Given the root of a binary tree, return the level order traversal of its nodes' values. (i.e., from left to right, level by level).

Example 1:

Input: root = [3,9,20,null,null,15,7]
Output: [[3],[9,20],[15,7]]

Example 2:

Input: root = [1]
Output: [[1]]

Example 3:

Input: root = []
Output: []

Constraints:

  • The number of nodes in the tree is in the range [0, 2000].

  • -1000 <= Node.val <= 1000

Answer

This is a great question since it introduced us to a new algorithm BFS (Breadth-First Search). Unlike DFS this method go though the binary tree level by level until we reach the lowest layer.

BFS

Breadth-First Search (BFS) is an algorithm used to traverse or search through a graph or tree data structure. It explores nodes level by level, starting from the root (or starting node) and expanding outwards. Here's a brief explanation:

Key Concepts:

  1. Level-by-Level Exploration: BFS visits all nodes at the present depth level before moving on to nodes at the next depth level.

  2. Queue-Based: BFS uses a queue to keep track of nodes to be explored. Nodes are added to the queue when they are first discovered and removed when they are explored.

  3. Algorithm Steps:

    • Initialize a queue with the starting node.

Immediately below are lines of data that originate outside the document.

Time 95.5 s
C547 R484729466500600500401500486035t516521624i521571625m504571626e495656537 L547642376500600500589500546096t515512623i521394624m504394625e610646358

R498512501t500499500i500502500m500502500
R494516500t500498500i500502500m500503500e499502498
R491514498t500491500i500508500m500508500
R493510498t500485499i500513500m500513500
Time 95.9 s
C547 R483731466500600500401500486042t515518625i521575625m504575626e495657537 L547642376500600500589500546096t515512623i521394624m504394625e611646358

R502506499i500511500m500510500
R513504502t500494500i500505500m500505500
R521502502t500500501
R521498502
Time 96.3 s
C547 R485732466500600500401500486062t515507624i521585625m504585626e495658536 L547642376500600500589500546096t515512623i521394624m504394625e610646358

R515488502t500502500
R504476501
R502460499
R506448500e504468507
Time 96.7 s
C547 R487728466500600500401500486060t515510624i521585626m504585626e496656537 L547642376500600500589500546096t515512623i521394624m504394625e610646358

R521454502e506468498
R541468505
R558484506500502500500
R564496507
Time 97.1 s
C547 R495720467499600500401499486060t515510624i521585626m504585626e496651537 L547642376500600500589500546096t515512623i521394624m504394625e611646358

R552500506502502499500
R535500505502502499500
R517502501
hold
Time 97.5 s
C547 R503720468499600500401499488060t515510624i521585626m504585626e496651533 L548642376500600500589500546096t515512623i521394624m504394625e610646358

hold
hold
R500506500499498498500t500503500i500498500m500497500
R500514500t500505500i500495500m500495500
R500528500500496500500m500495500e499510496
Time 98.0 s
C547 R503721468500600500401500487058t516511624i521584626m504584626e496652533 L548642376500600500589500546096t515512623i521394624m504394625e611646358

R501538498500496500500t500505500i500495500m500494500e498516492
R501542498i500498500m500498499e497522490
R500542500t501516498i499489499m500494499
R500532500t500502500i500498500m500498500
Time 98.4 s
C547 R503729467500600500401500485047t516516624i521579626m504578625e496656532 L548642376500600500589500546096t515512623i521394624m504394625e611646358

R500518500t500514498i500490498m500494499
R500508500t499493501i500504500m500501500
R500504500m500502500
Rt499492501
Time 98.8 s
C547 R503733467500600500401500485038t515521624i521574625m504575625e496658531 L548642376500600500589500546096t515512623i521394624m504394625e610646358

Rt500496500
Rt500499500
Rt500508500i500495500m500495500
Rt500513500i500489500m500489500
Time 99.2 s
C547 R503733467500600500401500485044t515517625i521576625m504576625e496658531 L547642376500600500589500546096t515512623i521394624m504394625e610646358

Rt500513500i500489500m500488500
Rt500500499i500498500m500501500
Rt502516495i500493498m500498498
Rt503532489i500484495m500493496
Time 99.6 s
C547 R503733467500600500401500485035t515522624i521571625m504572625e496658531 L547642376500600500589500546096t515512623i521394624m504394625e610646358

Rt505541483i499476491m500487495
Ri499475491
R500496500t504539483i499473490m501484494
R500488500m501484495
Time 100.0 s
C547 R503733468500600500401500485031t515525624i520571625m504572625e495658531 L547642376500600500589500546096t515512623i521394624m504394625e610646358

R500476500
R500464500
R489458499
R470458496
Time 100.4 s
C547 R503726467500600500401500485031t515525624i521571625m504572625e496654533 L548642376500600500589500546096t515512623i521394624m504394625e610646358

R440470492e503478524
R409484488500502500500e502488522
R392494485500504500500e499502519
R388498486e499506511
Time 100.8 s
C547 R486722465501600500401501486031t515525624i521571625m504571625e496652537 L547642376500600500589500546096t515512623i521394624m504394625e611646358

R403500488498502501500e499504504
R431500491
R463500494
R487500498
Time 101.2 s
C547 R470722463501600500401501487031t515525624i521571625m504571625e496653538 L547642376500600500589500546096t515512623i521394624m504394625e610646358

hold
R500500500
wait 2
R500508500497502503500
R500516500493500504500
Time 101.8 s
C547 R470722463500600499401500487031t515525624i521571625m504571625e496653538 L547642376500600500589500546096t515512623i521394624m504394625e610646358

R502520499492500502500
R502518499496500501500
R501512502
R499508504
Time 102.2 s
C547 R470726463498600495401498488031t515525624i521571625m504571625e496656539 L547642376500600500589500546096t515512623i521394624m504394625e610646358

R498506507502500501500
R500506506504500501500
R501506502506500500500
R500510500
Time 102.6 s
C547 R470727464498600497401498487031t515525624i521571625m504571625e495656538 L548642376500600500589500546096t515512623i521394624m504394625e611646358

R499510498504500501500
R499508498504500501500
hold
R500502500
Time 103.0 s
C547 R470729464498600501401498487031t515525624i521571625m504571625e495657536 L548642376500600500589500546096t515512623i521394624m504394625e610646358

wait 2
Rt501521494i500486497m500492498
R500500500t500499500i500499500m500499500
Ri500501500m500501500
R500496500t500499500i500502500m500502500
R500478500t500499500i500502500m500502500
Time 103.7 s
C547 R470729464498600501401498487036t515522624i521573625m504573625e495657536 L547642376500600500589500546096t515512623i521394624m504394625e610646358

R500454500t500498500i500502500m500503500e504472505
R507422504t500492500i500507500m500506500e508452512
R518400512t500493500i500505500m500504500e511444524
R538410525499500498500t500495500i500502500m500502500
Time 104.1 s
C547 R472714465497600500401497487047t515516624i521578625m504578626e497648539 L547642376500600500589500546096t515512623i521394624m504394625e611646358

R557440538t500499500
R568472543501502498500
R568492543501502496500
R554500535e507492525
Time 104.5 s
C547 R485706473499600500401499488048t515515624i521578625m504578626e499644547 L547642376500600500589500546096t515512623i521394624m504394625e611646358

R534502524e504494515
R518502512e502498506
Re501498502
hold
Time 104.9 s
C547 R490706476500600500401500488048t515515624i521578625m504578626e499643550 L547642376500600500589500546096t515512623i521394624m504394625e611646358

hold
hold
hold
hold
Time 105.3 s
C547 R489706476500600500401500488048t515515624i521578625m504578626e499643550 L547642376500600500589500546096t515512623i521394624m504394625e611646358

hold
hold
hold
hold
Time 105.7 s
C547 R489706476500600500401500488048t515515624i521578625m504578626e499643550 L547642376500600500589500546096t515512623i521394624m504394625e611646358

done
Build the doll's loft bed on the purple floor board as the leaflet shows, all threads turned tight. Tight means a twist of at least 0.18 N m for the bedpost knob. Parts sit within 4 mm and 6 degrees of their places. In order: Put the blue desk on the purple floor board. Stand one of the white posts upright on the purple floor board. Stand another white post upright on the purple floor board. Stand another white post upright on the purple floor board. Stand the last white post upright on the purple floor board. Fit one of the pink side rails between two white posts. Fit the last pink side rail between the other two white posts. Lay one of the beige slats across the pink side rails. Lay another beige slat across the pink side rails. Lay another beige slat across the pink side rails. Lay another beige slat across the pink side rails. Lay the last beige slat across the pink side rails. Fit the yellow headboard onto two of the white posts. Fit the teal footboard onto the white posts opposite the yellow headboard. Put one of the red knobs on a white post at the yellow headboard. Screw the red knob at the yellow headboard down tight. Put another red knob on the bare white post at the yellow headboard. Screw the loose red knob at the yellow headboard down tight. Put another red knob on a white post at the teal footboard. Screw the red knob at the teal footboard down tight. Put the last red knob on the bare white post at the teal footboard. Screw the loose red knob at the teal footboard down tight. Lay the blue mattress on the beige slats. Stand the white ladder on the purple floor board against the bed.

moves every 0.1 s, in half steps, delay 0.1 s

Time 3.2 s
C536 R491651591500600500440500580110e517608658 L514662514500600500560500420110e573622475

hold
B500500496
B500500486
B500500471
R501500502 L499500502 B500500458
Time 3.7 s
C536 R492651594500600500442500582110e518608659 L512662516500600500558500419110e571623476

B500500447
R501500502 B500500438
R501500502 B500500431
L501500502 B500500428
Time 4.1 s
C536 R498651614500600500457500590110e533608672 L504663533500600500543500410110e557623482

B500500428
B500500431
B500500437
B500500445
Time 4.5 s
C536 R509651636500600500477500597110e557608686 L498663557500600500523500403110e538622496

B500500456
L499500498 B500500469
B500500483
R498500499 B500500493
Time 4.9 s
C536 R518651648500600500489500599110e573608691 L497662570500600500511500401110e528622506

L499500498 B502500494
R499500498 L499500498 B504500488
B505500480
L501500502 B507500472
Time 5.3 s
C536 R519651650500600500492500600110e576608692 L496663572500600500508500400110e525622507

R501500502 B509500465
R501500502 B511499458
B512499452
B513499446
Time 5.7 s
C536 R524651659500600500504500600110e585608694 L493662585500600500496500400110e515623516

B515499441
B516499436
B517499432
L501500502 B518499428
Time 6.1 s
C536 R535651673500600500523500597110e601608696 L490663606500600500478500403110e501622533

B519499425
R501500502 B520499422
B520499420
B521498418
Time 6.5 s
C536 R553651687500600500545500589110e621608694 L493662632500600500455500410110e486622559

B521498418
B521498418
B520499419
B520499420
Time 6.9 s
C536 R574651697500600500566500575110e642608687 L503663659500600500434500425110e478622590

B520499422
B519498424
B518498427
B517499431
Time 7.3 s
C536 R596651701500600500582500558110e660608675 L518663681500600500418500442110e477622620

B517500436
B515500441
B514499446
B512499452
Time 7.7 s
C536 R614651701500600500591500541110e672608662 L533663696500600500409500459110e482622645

    • While the queue is not empty:

      • Dequeue a node.

      • Process the node (e.g., print its value, check if it's the target).

      • Enqueue all unvisited neighboring nodes of the current node.

Example:

For a tree:

mathematicaCopy code       A
      / \
     B   C
    / \
   D   E

BFS traversal starting from node A would visit nodes in the order: A, B, C, D, E.

Applications:

  • Finding the shortest path in an unweighted graph.

  • Level-order traversal of a tree.

  • Network broadcasting.

BFS is useful for problems where the shortest path or the level-order exploration is needed.

Applying this method to this question we will get something like

# Definition for a binary tree node.
# class TreeNode(object):
#     def __init__(self, val=0, left=None, right=None):
#         self.val = val
#         self.left = left
#         self.right = right
class Solution(object):
    def levelOrder(self, root):
        """
        :type root: TreeNode
        :rtype: List[List[int]]
        """
        res = []
        q = collections.deque()
        q.append(root)
        while q:
            temp = []
            for i in range(len(q)):
                node = q.popleft()
                if node:
                    temp.append(node.val)
                    q.append(node.left)
                    q.append(node.right)
            if temp:
                res.append(temp)
        return res

Time complexity is O(N) since we have to go through each node ounce and since is a deque the popleft is O(1) hence O(N) * O(1) = O(N)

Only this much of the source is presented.